Xaar targets digital battery coating with industrial inkjet technology

Xaar targets digital battery coating with industrial inkjet technology

Xaar will show battery coating applications for its industrial inkjet technology at The Battery Show Europe, targeting digital deposition for EV and energy storage cells.


IN Brief:

  • Xaar will demonstrate battery coating applications for industrial inkjet technology at The Battery Show Europe.
  • The company’s eX printheads target prismatic and cylindrical battery cell coating processes.
  • Digital deposition can improve coating precision, flexibility, uptime, and process control in battery manufacturing.

Xaar will use The Battery Show Europe in Stuttgart to demonstrate how industrial inkjet technology can be applied to battery coating processes, moving functional coating deposition from analogue methods toward digitally controlled production.

The company will exhibit on stand 5A40 from 9 to 11 June, with demonstrations connected to its work with Inkatronic, a specialist in bespoke inkjet machinery and industrial research and development. Xaar will also present on the digitisation of insulating coatings for EV battery cells.

The technology is built around Xaar’s eX series printheads, developed for next-generation battery applications in electric vehicles and energy storage systems. The range addresses both prismatic and cylindrical cell formats, reflecting the different mechanical and production requirements across battery manufacturing lines.

Xaar’s battery coating approach combines several of its printhead technologies. Ultra High Viscosity Technology supports the jetting of advanced functional fluids, while TF Technology recirculation allows coating in different orientations, including sides and corners. High Laydown Technology supports thick, even coatings in a single pass, and SureFlow self-cleaning is designed to reduce blockages and downtime.

Battery coatings are becoming more important as cell and pack designs become denser. Insulating and protective coatings help manage heat generated during charging and operation, while reducing wear in tightly packed assemblies. Traditional PET film and spray coating methods can be less suited to applications requiring tighter deposition control, reduced material waste, and greater flexibility across formats.

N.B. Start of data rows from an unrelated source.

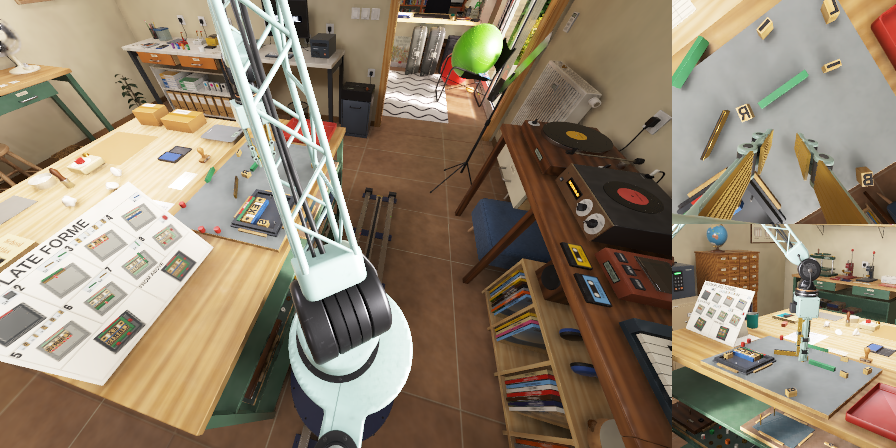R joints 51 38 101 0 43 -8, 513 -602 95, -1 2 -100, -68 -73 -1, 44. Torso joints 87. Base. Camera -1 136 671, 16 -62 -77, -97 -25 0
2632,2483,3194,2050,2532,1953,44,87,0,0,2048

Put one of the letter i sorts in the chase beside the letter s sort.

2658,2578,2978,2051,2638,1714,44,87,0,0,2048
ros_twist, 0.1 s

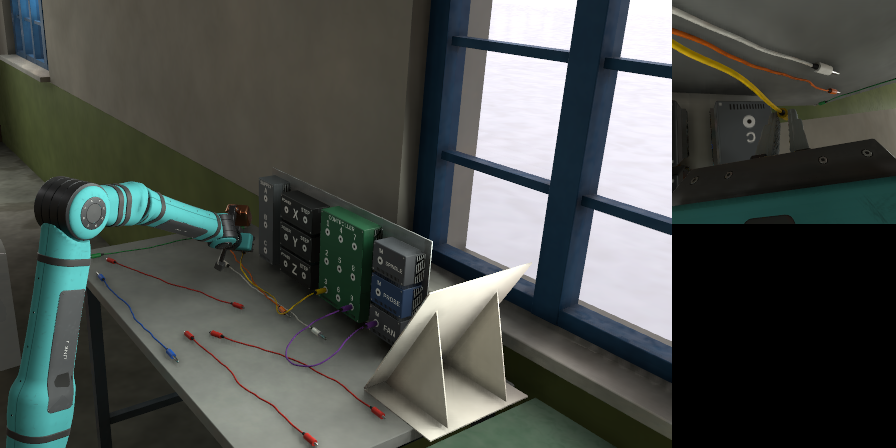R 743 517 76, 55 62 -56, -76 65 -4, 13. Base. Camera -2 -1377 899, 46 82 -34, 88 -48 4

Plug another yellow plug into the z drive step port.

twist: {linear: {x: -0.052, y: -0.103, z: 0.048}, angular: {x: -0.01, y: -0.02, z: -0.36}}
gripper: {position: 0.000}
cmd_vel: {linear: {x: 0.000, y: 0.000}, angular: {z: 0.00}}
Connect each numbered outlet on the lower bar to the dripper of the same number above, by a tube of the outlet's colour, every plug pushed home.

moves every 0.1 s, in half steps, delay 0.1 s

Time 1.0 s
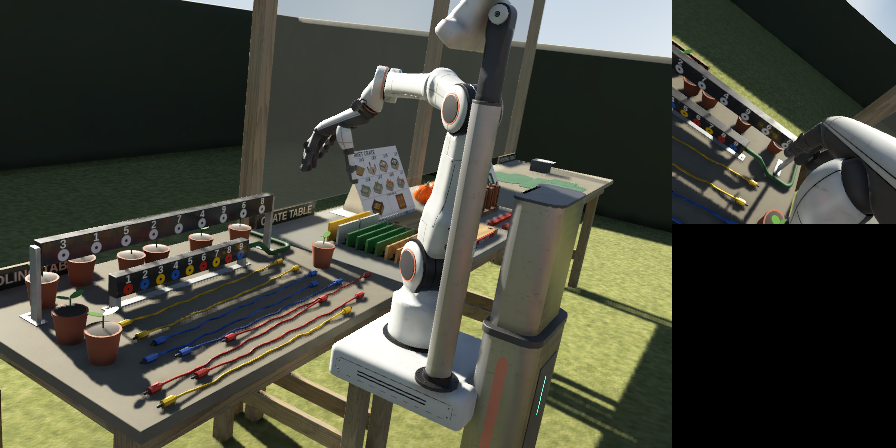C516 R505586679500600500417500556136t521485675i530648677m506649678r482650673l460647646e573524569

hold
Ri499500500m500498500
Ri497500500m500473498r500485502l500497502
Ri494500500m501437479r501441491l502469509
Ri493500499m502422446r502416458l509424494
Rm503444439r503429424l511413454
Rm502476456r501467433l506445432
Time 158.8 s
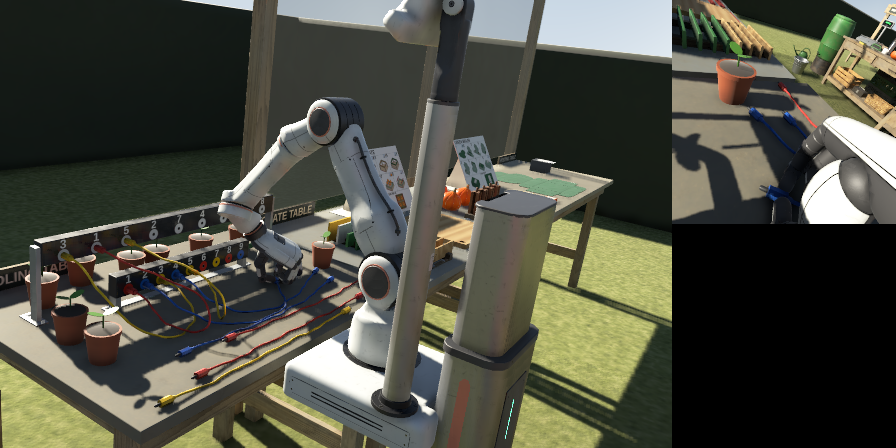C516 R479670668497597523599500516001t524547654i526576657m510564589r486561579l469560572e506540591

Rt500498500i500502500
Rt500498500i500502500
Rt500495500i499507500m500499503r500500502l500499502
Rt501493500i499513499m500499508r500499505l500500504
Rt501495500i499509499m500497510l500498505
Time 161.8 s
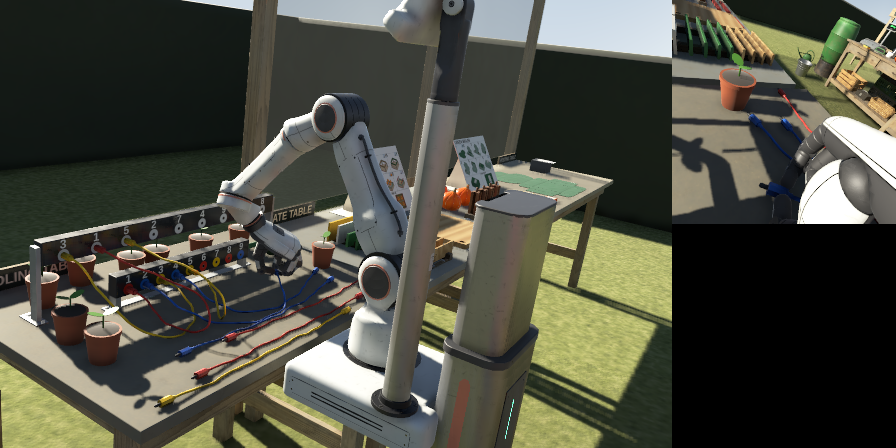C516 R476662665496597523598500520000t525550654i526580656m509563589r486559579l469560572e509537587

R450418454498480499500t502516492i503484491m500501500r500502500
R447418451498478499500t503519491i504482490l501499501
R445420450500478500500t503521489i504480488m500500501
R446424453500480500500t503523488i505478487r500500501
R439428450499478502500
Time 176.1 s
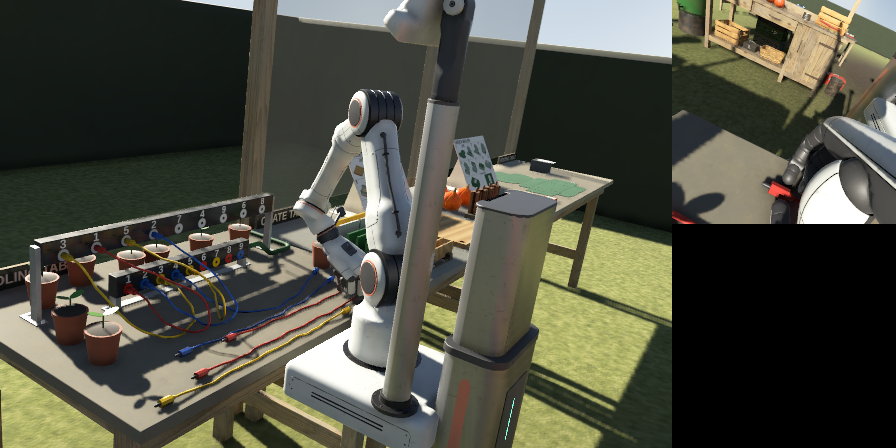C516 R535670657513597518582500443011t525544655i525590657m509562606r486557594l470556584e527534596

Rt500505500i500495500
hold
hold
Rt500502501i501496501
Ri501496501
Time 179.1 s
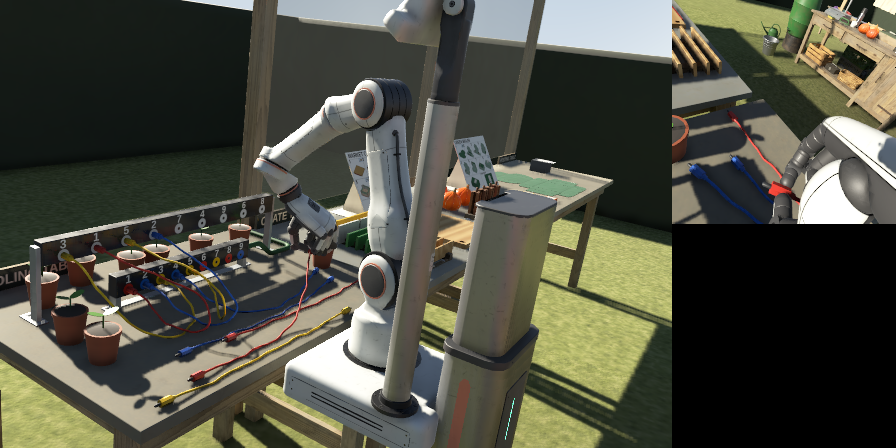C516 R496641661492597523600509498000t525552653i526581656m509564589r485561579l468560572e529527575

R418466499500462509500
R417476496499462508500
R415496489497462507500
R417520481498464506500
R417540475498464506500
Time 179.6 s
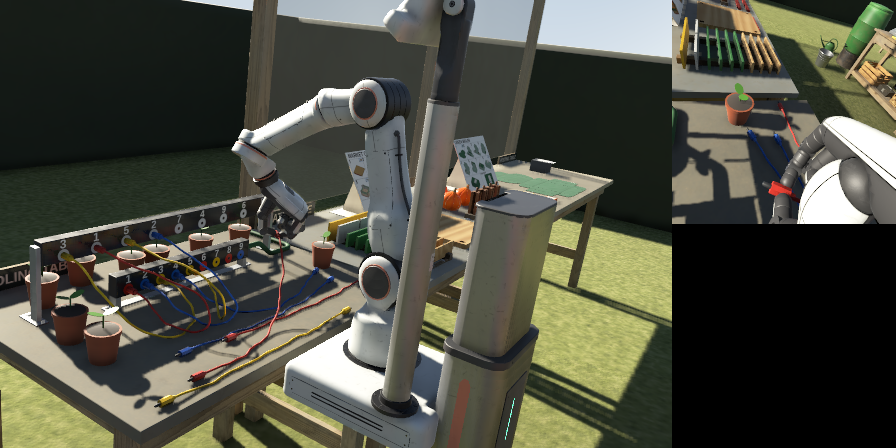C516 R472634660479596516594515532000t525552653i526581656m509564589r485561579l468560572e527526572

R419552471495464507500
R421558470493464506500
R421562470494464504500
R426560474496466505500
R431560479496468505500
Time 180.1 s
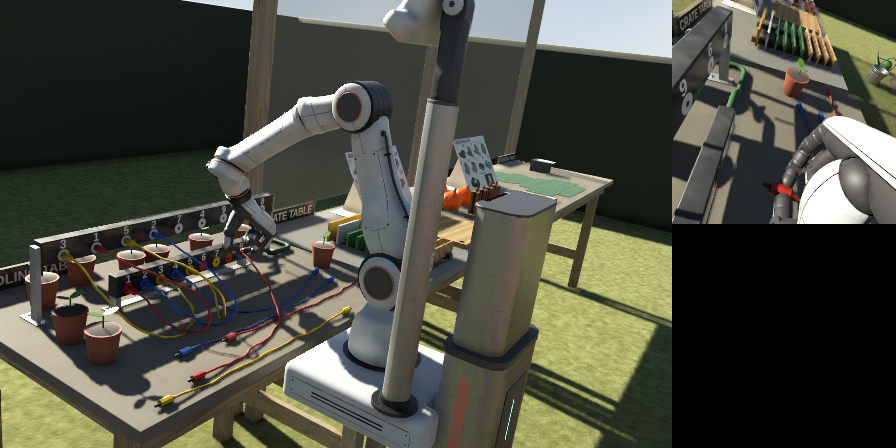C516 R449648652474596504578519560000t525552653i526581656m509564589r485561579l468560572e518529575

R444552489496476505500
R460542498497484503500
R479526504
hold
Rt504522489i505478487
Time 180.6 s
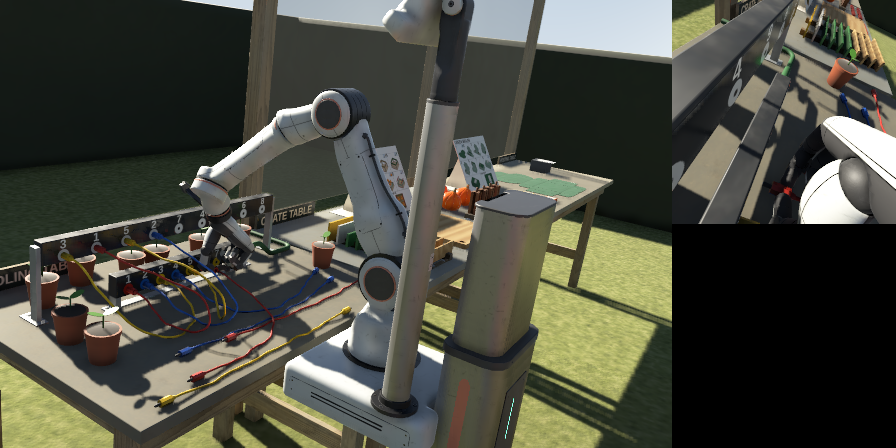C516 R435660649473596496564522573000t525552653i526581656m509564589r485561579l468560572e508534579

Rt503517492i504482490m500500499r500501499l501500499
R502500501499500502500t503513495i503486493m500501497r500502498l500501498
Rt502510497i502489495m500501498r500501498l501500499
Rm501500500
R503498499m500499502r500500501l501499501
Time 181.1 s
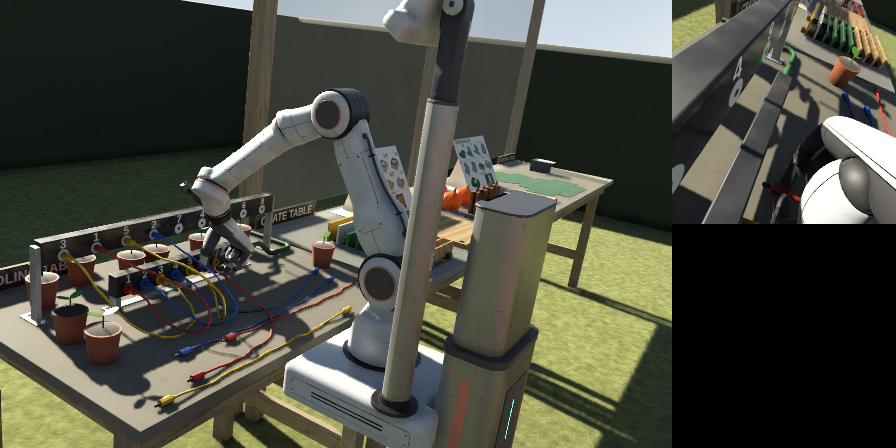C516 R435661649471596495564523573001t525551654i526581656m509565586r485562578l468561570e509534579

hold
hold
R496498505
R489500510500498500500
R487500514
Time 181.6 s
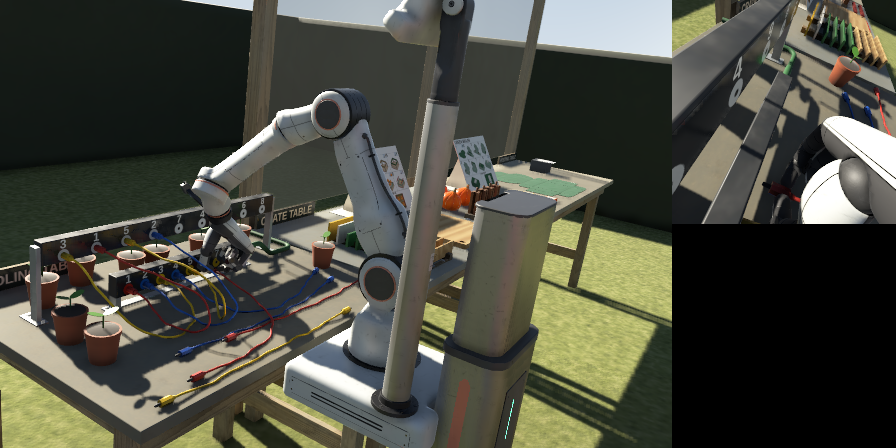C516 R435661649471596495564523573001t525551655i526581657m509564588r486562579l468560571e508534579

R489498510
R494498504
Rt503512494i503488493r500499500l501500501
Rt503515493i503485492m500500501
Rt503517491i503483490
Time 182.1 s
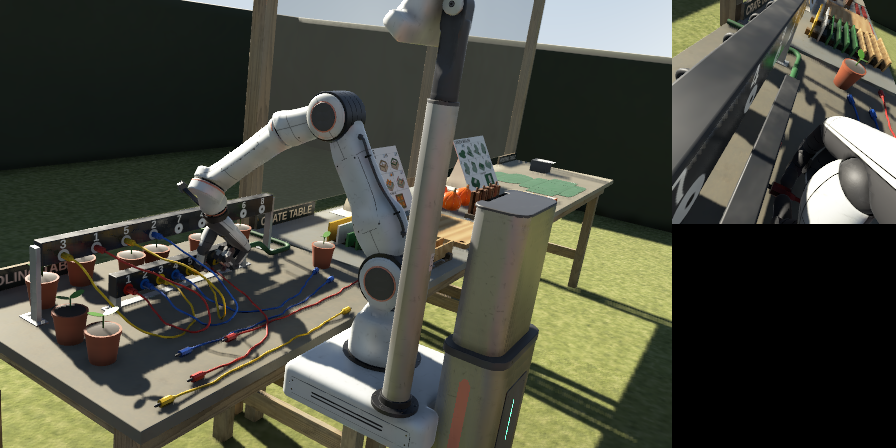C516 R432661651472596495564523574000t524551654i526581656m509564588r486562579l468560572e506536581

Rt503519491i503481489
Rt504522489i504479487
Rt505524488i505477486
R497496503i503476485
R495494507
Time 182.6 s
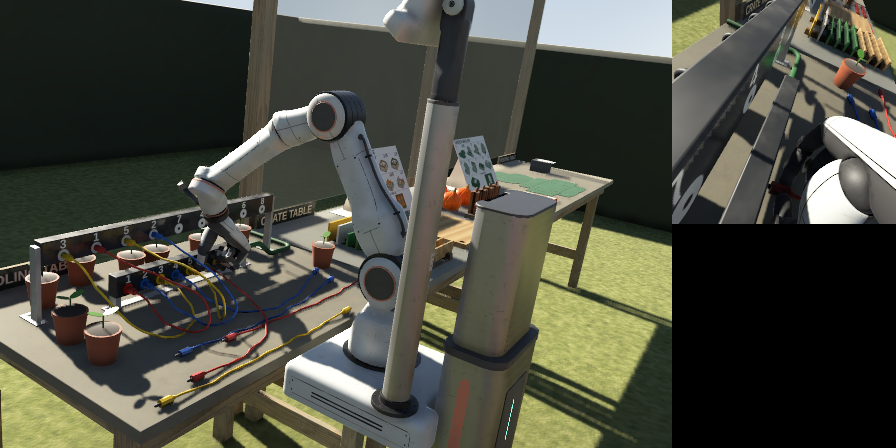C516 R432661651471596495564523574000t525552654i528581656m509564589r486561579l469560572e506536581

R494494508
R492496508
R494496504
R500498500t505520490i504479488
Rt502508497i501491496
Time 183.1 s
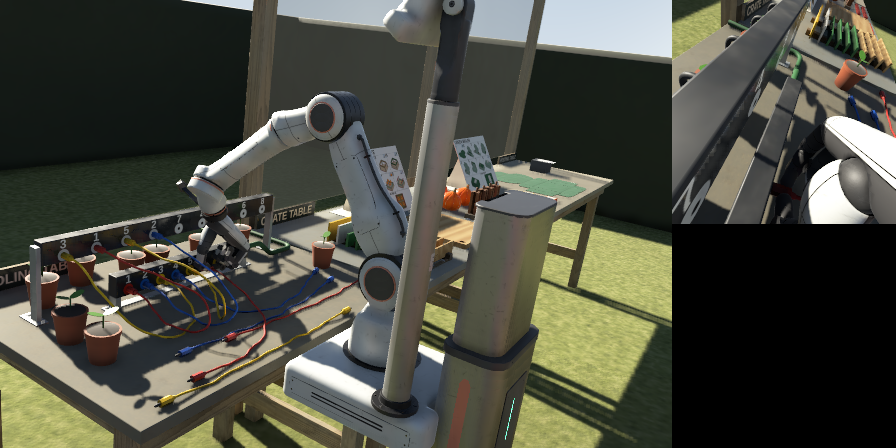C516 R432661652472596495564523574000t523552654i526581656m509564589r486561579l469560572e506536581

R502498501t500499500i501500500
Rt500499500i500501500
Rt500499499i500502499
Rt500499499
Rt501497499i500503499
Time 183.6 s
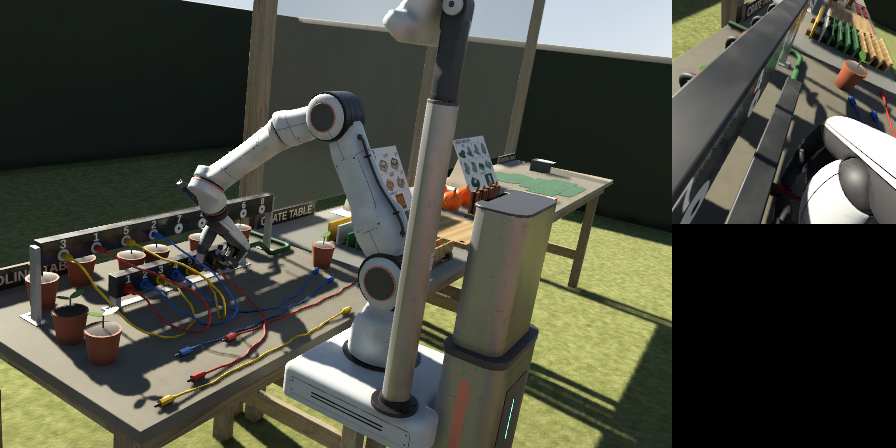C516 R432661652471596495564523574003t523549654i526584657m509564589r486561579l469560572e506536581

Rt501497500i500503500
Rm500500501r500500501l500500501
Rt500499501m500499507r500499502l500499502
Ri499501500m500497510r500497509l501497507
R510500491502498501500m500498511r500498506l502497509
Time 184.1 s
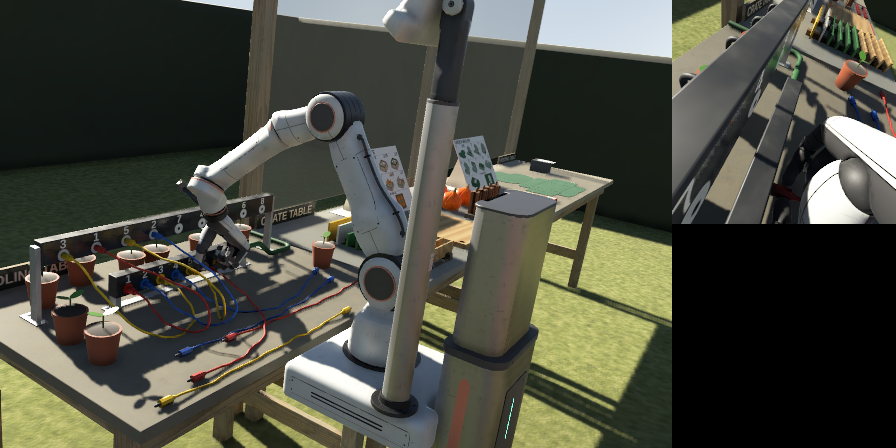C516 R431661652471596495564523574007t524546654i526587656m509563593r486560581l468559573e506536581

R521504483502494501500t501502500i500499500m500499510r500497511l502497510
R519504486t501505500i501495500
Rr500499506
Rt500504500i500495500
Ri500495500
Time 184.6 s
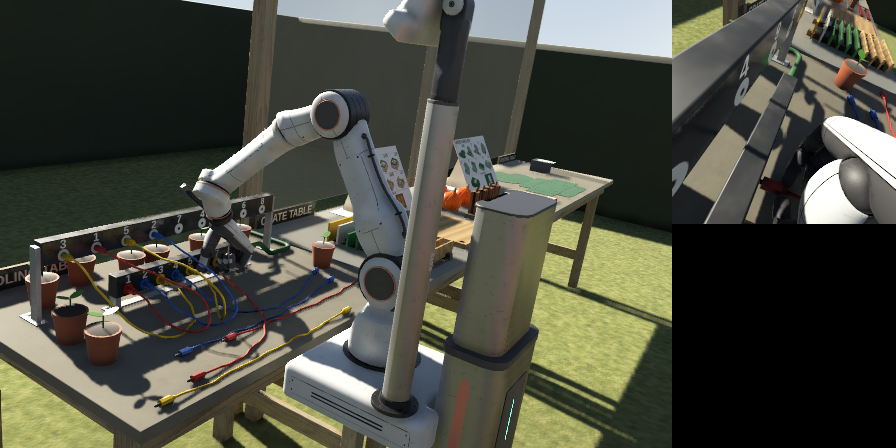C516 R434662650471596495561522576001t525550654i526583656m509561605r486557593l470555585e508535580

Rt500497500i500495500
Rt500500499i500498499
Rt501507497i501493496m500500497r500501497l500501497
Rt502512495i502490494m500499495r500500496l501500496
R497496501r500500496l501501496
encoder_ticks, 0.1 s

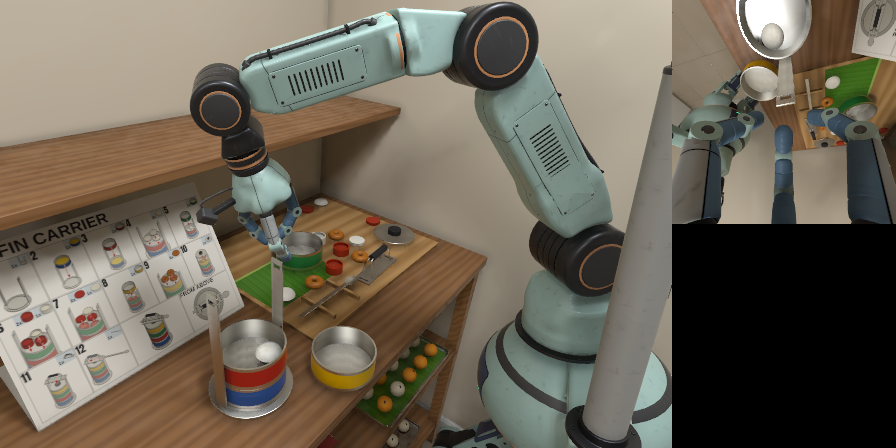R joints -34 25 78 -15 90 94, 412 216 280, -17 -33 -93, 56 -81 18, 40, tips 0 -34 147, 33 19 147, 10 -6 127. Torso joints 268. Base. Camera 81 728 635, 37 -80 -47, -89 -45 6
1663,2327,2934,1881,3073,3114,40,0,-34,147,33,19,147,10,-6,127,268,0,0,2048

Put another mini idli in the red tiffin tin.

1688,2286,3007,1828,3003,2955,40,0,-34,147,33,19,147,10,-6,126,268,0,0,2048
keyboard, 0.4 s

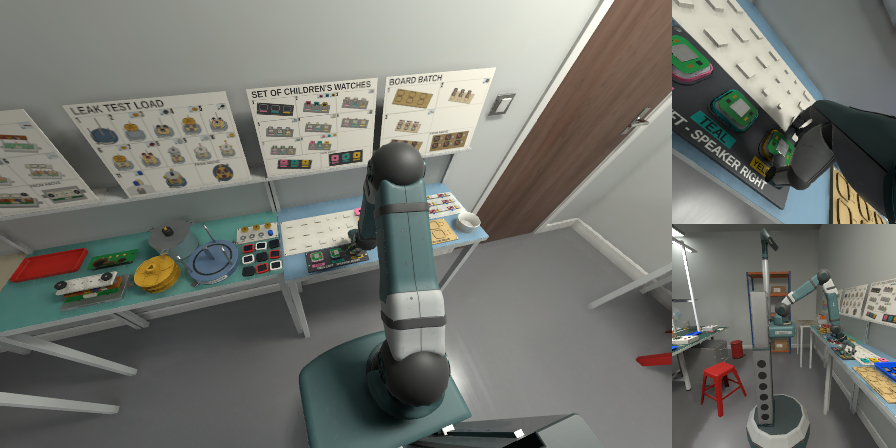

The move toward more controlled battery production is visible across the wider test and manufacturing chain. WireFlow’s modular battery monitoring platform addresses flexibility in battery testing and validation, while digital coating tackles a production-stage challenge around process precision and repeatability.

Inkjet deposition can place material only where it is needed. In manufacturing terms, that can reduce overspray, simplify masking, and allow design changes without the same tooling burden as some analogue processes. For battery lines handling multiple cell formats or evolving designs, that flexibility can be valuable.

Functional battery coatings also place tougher demands on the printhead than conventional graphic applications. Materials must meet electrical, thermal, mechanical, and durability requirements, while jetting high-performance fluids at production speed requires stable printhead behaviour, fluid compatibility, process monitoring, and repeatable deposition under industrial conditions.

Xaar’s focus on high-viscosity jetting and recirculation addresses that production challenge. Functional fluids can be harder to handle than standard inks, particularly where solid content, rheology, or curing behaviour affects jetting reliability. Recirculation and self-cleaning functions support uptime, which is essential if inkjet is to move from laboratory trials into battery production.

As EV and energy storage demand grows, battery manufacturers need higher throughput, tighter process control, and lower waste. Digital coating will not replace every established method, but it gives manufacturers another route to precise and adaptable production. Xaar’s Battery Show presence places industrial inkjet deeper into electronics manufacturing, where deposition accuracy and process reliability carry direct performance consequences.